A data type called the universal rowid, or UROWID, supports all kinds of rowids.

Use of Rowids

Oracle Database uses rowids internally for the construction of indexes. A B-tree index, which is the most common type, contains an ordered list of keys divided into ranges. Each key is associated with a rowid that points to the associated row's address for fast access. End users and application developers can also use rowids for several important functions:

（1）Rowids are the fastest means of accessing particular rows.

（2）Rowids provide the ability to see how a table is organized.

（3）Rowids are unique identifiers for rows in a given table.

You can also create tables with columns defined using the ROWID data type. For example, you can define an exception table with a column of data type ROWID to store the rowids of rows that violate integrity constraints. Columns defined using the ROWID data type behave like other table columns: values can be updated, and so on.

Overview of Table Clusters

A table cluster is a group of tables that share common columns and store related data in the same blocks. When tables are clustered, a single data block can contain rows from multiple tables. For example, a block can store rows from both the employees and departments tables rather than from only a single table.

The cluster key is the column or columns that the clustered tables have in common. For example, the employees and departments tables share the department_id column. You specify the cluster key when creating the table cluster and when creating every table added to the table cluster.

The cluster key value is the value of the cluster key columns for a particular set of rows. All data that contains the same cluster key value, such as department_id=20, is physically stored together. Each cluster key value is stored only once in the cluster and the cluster index, no matter how many rows of different tables contain the value.

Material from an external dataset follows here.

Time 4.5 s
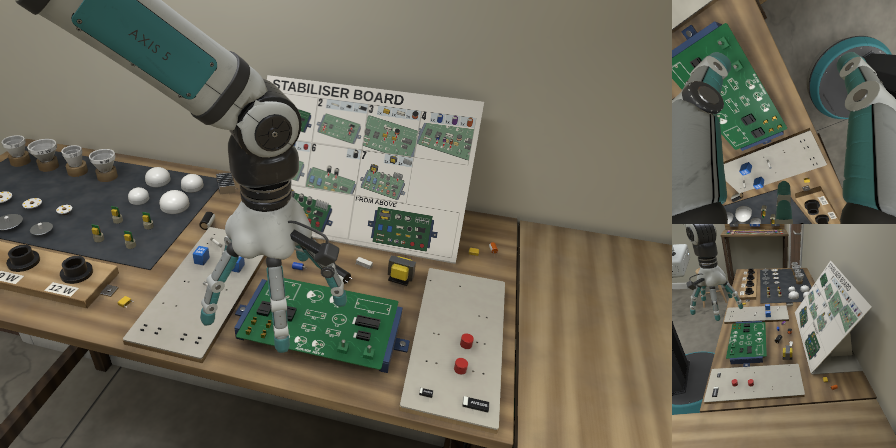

For an analogy, suppose an HR manager has two book cases: one with boxes of employees folders and the other with boxes of departments folders. Users often ask for the folders for all employees in a particular department. To make retrieval easier, the manager rearranges all the boxes in a single book case. She divides the boxes by department ID. Thus, all folders for employees in department 20 and the folder for department 20 itself are in one box; the folders for employees in department 100 and the folder for department 100 are in a different box, and so on.

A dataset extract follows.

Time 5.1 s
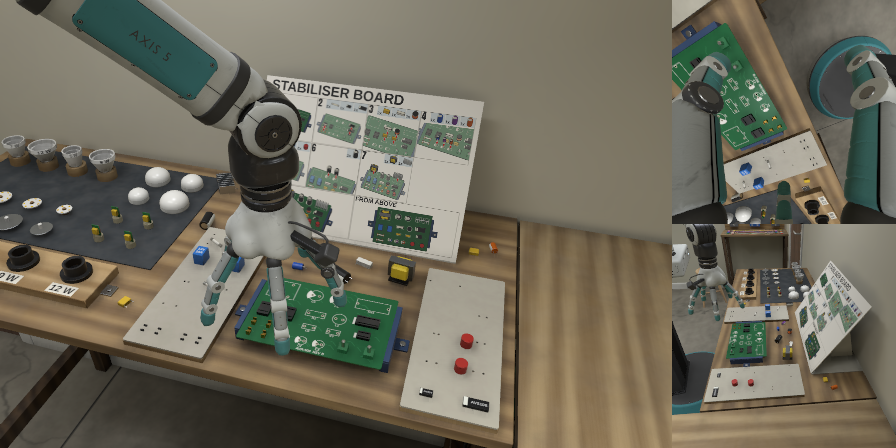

You can consider clustering tables when they are primarily queried (but not modified) and records from the tables are frequently queried together or joined. Because table clusters store related rows of different tables in the same data blocks, properly used table clusters offer the following benefits over nonclustered tables:

（1）Disk I/O is reduced for joins of clustered tables.

（2）Access time improves for joins of clustered tables.

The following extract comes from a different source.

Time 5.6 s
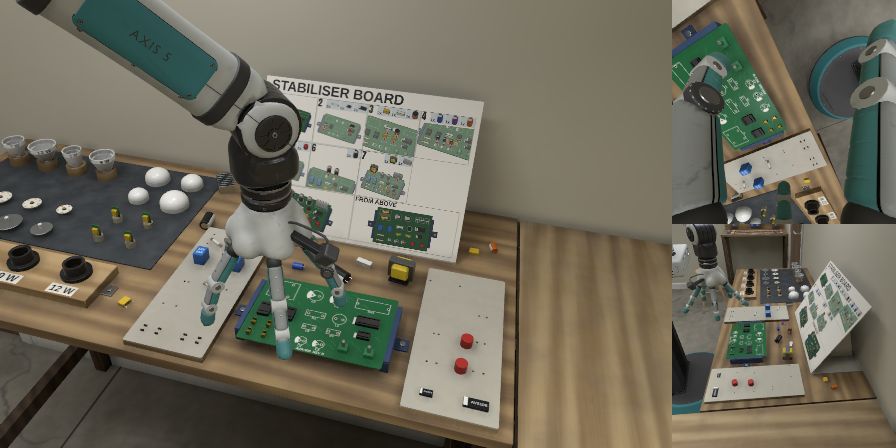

（3）Less storage is required to store related table and index data because the cluster key value is not stored repeatedly for each row.

Typically, clustering tables is not appropriate in the following situations:

（1）The tables are frequently updated.

（2）The tables frequently require a full table scan.

（3）The tables require truncating.

Overview of Index-Organized Tables

An index-organized table is a table stored in a variation of a B-tree index structure.

In a heap-organized table, rows are inserted where they fit.

In an index-organized table, rows are stored in an index defined on the primary key for the table.

Each index entry in the B-tree also stores the non-key column values. Thus, the index is the data, and the data is the index. Applications manipulate index-organized tables just like heap-organized tables, using SQL statements.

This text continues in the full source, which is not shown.